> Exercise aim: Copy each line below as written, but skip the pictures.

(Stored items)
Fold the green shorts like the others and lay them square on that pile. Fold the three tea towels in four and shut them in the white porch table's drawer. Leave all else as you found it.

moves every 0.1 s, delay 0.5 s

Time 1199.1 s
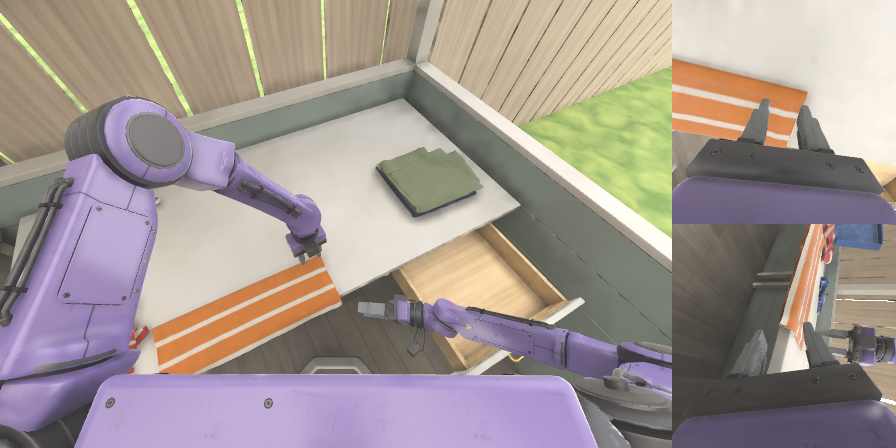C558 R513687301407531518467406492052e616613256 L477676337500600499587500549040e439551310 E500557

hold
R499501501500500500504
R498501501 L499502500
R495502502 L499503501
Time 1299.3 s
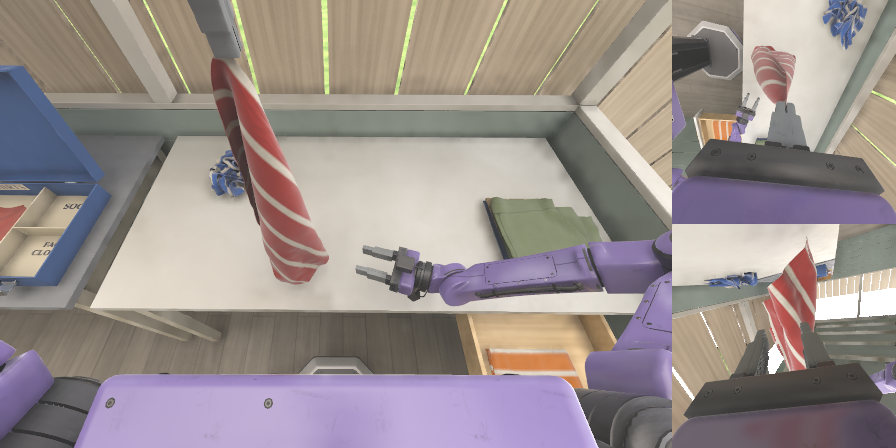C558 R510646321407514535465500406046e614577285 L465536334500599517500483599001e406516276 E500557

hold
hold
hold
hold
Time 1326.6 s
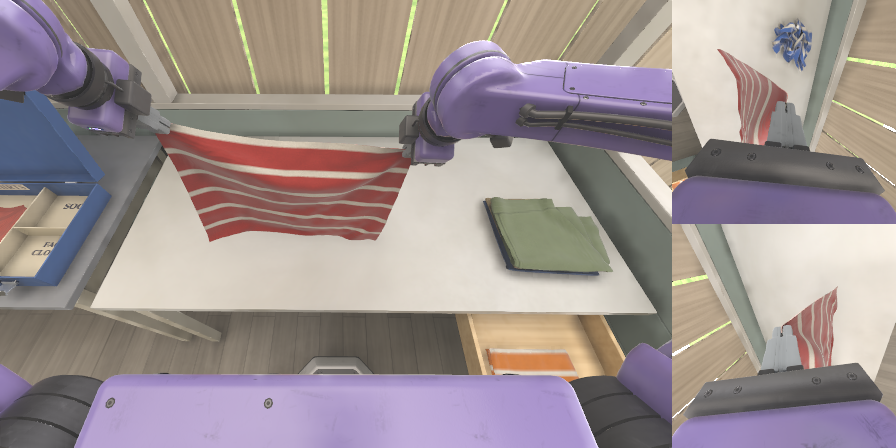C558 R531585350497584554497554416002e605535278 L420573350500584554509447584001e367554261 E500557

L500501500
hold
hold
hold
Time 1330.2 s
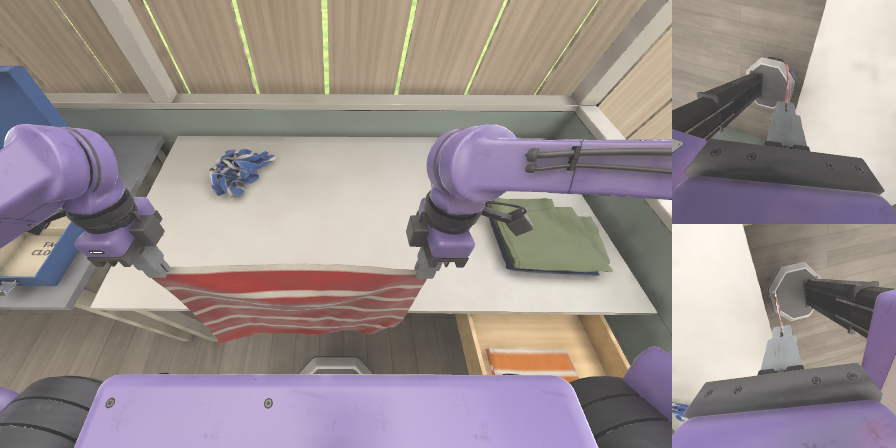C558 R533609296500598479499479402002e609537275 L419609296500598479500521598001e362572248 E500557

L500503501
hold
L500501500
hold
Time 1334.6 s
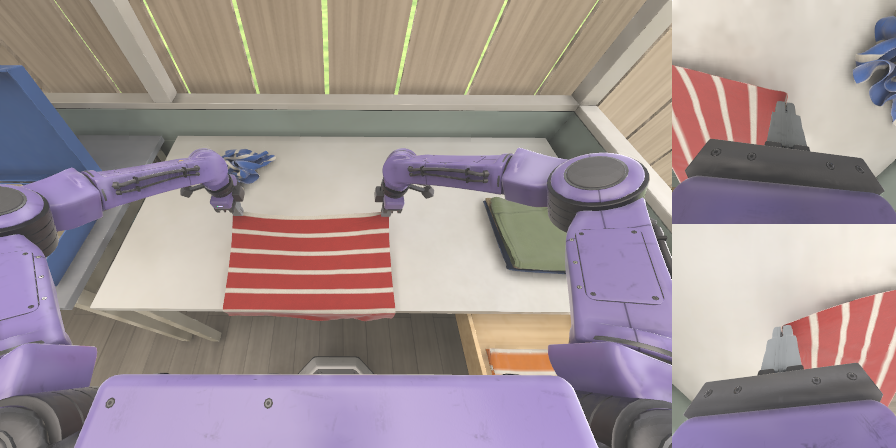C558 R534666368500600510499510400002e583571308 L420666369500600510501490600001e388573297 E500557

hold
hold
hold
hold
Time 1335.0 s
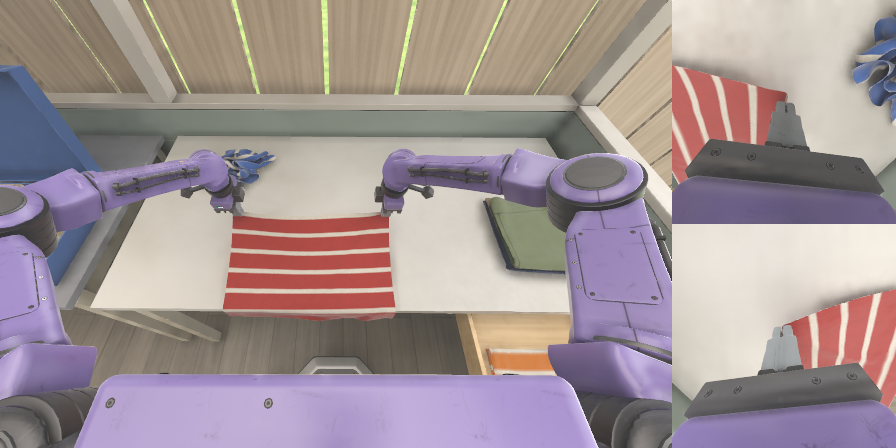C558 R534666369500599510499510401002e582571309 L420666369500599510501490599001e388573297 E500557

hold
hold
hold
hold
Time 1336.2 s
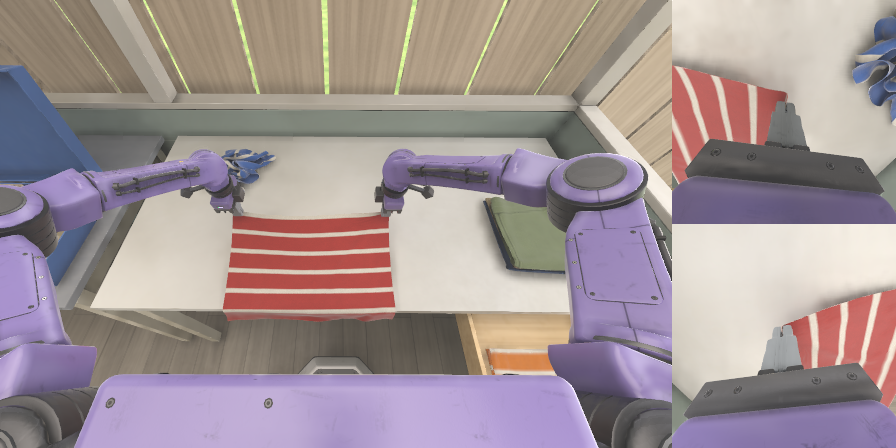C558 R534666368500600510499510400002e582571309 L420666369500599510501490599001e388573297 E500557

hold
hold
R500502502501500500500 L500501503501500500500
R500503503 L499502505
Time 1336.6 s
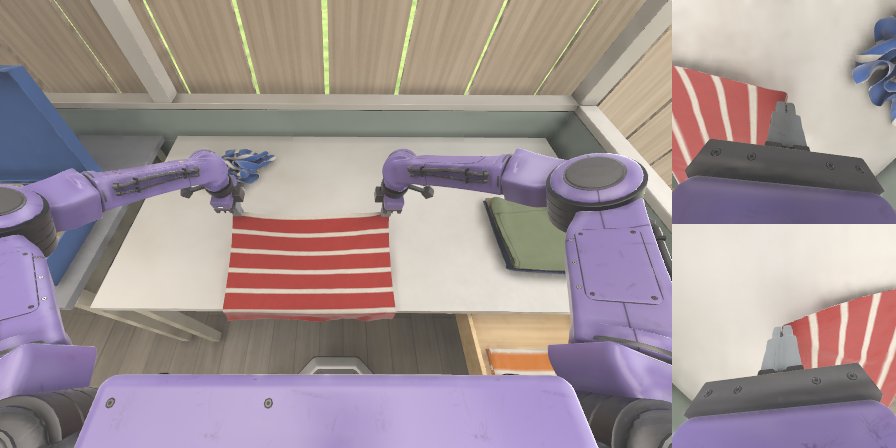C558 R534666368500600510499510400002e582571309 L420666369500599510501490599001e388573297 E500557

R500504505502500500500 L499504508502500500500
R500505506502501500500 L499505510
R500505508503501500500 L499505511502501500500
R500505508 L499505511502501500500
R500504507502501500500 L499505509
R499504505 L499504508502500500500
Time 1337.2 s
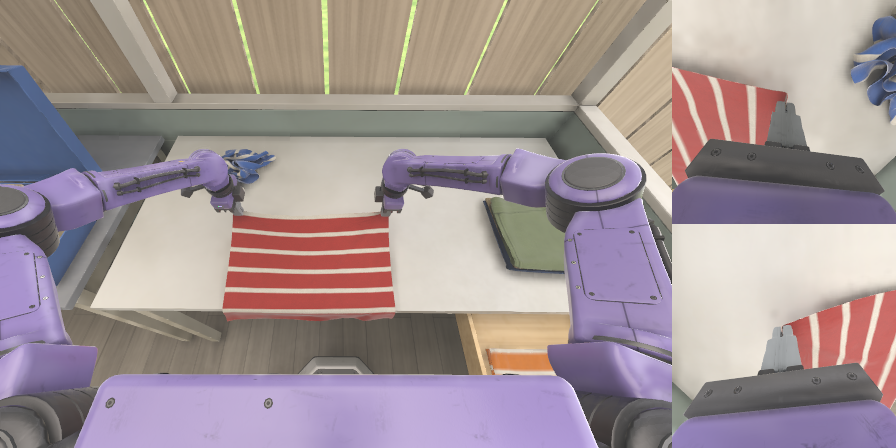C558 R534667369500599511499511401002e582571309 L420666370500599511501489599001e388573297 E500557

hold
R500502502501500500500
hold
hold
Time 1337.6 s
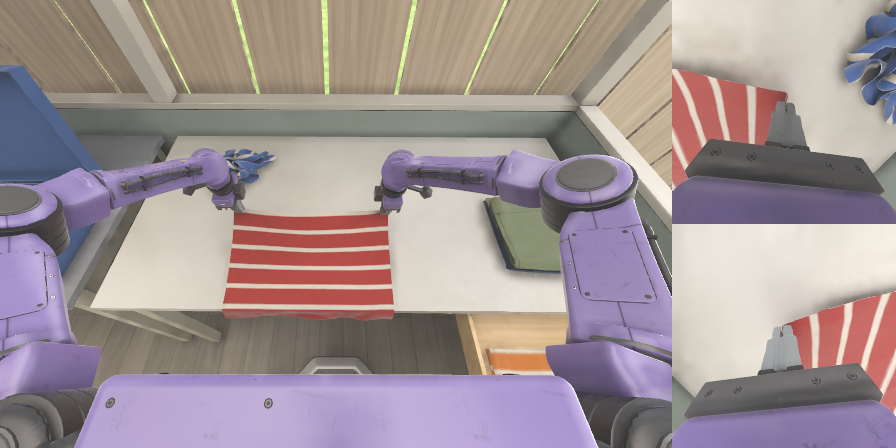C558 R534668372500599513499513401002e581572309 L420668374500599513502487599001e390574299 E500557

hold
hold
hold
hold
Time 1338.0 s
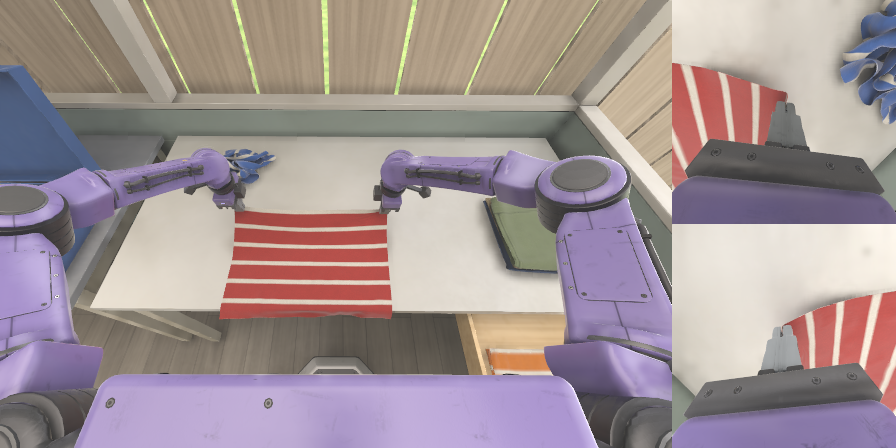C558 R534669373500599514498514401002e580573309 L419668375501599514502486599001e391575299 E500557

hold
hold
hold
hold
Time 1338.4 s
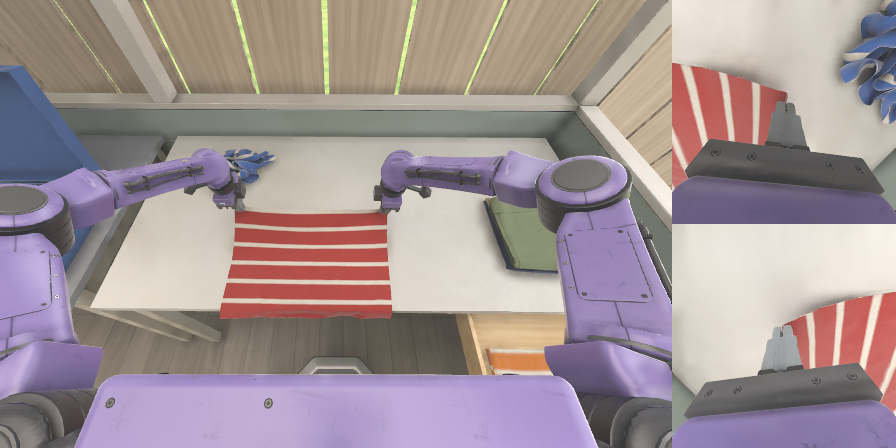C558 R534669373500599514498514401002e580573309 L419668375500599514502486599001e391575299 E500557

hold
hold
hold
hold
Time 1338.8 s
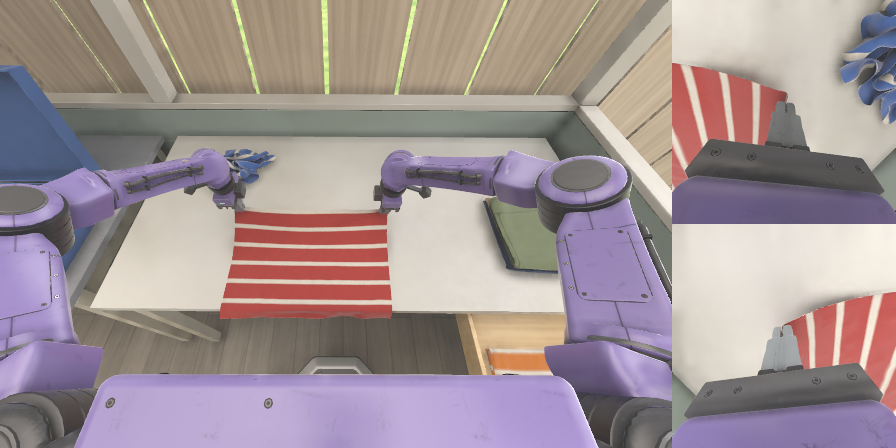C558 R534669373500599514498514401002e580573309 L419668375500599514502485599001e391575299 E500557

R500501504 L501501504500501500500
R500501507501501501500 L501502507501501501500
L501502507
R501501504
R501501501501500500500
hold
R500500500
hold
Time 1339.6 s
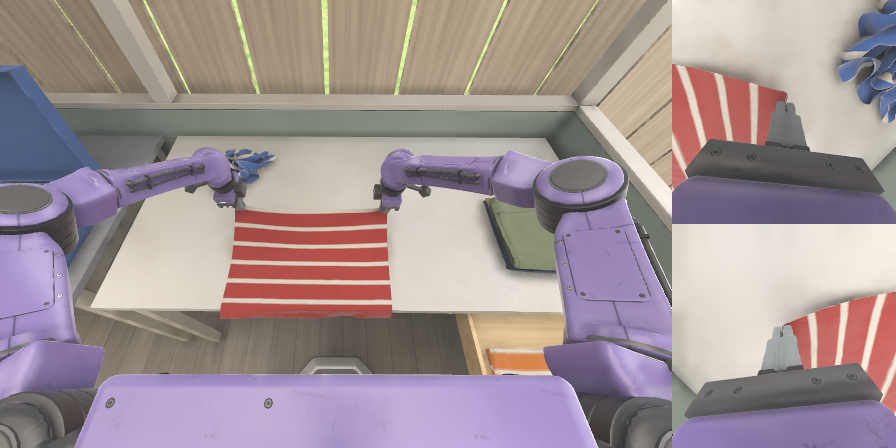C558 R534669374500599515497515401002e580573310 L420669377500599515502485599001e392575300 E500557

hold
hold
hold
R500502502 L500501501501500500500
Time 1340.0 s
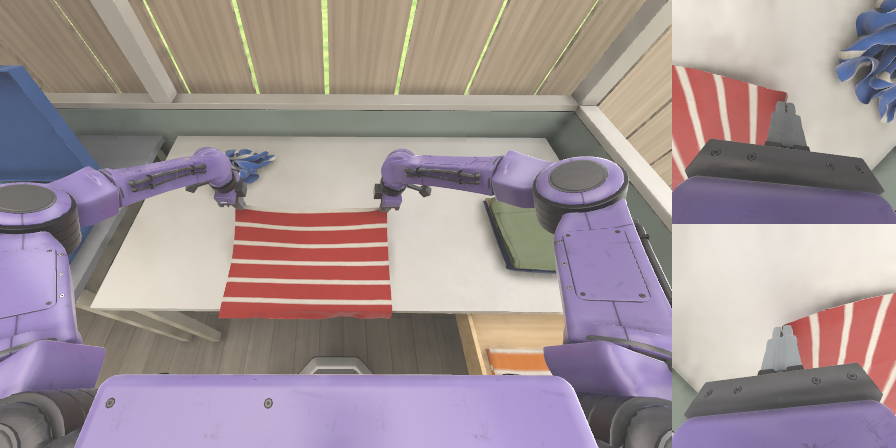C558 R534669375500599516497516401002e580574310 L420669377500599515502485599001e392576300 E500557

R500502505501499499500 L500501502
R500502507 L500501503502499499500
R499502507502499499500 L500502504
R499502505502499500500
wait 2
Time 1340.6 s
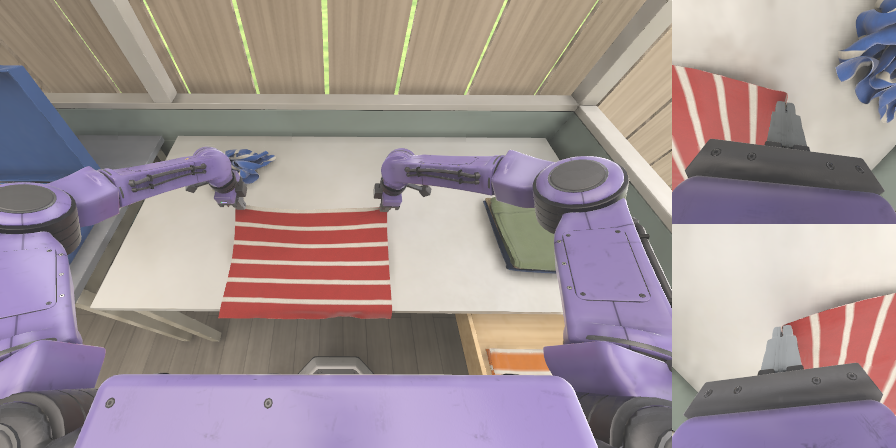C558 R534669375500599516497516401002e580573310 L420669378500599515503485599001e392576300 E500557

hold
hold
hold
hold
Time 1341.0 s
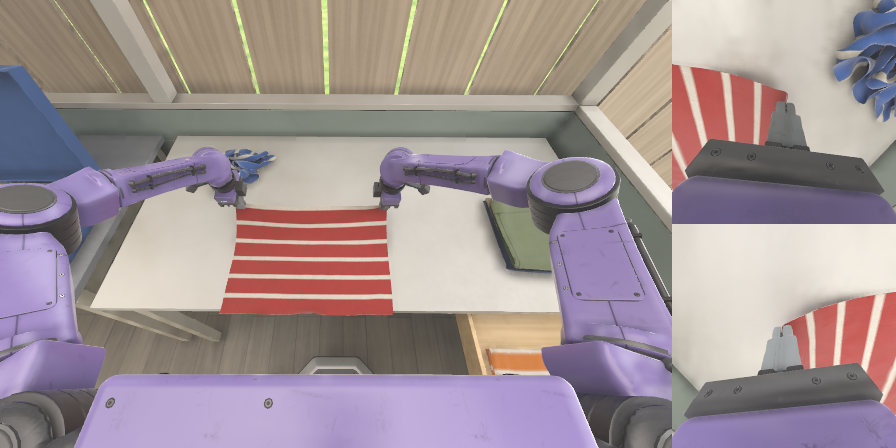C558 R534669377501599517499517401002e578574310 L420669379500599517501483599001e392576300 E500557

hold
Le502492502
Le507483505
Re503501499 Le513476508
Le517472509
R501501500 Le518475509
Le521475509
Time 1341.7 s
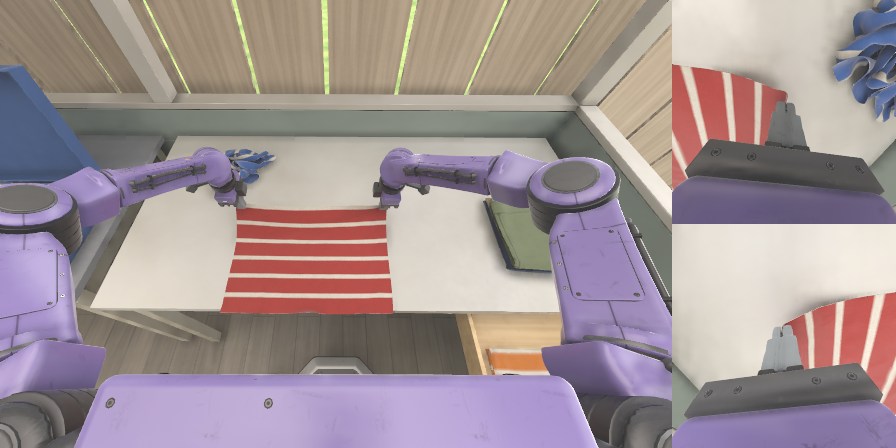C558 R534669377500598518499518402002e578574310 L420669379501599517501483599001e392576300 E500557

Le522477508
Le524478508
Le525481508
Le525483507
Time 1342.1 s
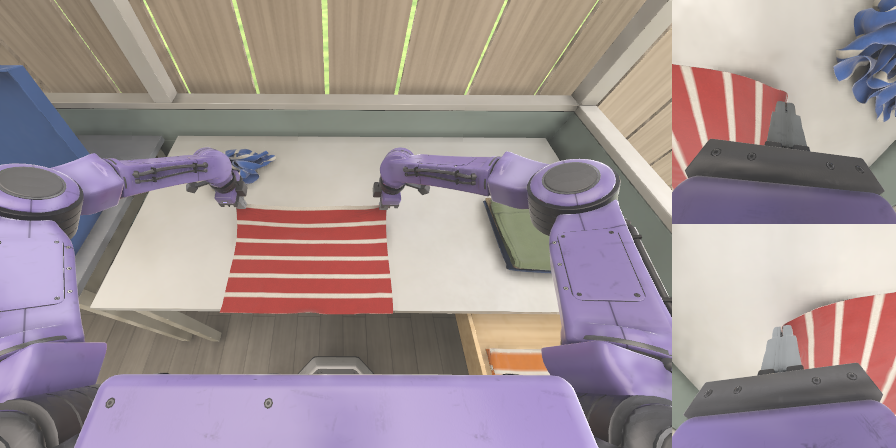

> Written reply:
Fold the green shorts like the others and lay them square on that pile. Fold the three tea towels in four and shut them in the white porch table's drawer. Leave all else as you found it.

moves every 0.1 s, delay 0.5 s

Time 1199.1 s
C558 R513687301407531518467406492052e616613256 L477676337500600499587500549040e439551310 E500557

hold
R499501501500500500504
R498501501 L499502500
R495502502 L499503501
Time 1299.3 s
C558 R510646321407514535465500406046e614577285 L465536334500599517500483599001e406516276 E500557

hold
hold
hold
hold
Time 1326.6 s
C558 R531585350497584554497554416002e605535278 L420573350500584554509447584001e367554261 E500557

L500501500
hold
hold
hold
Time 1330.2 s
C558 R533609296500598479499479402002e609537275 L419609296500598479500521598001e362572248 E500557

L500503501
hold
L500501500
hold
Time 1334.6 s
C558 R534666368500600510499510400002e583571308 L420666369500600510501490600001e388573297 E500557

hold
hold
hold
hold
Time 1335.0 s
C558 R534666369500599510499510401002e582571309 L420666369500599510501490599001e388573297 E500557

hold
hold
hold
hold
Time 1336.2 s
C558 R534666368500600510499510400002e582571309 L420666369500599510501490599001e388573297 E500557

hold
hold
R500502502501500500500 L500501503501500500500
R500503503 L499502505
Time 1336.6 s
C558 R534666368500600510499510400002e582571309 L420666369500599510501490599001e388573297 E500557

R500504505502500500500 L499504508502500500500
R500505506502501500500 L499505510
R500505508503501500500 L499505511502501500500
R500505508 L499505511502501500500
R500504507502501500500 L499505509
R499504505 L499504508502500500500
Time 1337.2 s
C558 R534667369500599511499511401002e582571309 L420666370500599511501489599001e388573297 E500557

hold
R500502502501500500500
hold
hold
Time 1337.6 s
C558 R534668372500599513499513401002e581572309 L420668374500599513502487599001e390574299 E500557

hold
hold
hold
hold
Time 1338.0 s
C558 R534669373500599514498514401002e580573309 L419668375501599514502486599001e391575299 E500557

hold
hold
hold
hold
Time 1338.4 s
C558 R534669373500599514498514401002e580573309 L419668375500599514502486599001e391575299 E500557

hold
hold
hold
hold
Time 1338.8 s
C558 R534669373500599514498514401002e580573309 L419668375500599514502485599001e391575299 E500557

R500501504 L501501504500501500500
R500501507501501501500 L501502507501501501500
L501502507
R501501504
R501501501501500500500
hold
R500500500
hold
Time 1339.6 s
C558 R534669374500599515497515401002e580573310 L420669377500599515502485599001e392575300 E500557

hold
hold
hold
R500502502 L500501501501500500500
Time 1340.0 s
C558 R534669375500599516497516401002e580574310 L420669377500599515502485599001e392576300 E500557

R500502505501499499500 L500501502
R500502507 L500501503502499499500
R499502507502499499500 L500502504
R499502505502499500500
wait 2
Time 1340.6 s
C558 R534669375500599516497516401002e580573310 L420669378500599515503485599001e392576300 E500557

hold
hold
hold
hold
Time 1341.0 s
C558 R534669377501599517499517401002e578574310 L420669379500599517501483599001e392576300 E500557

hold
Le502492502
Le507483505
Re503501499 Le513476508
Le517472509
R501501500 Le518475509
Le521475509
Time 1341.7 s
C558 R534669377500598518499518402002e578574310 L420669379501599517501483599001e392576300 E500557

Le522477508
Le524478508
Le525481508
Le525483507
Time 1342.1 s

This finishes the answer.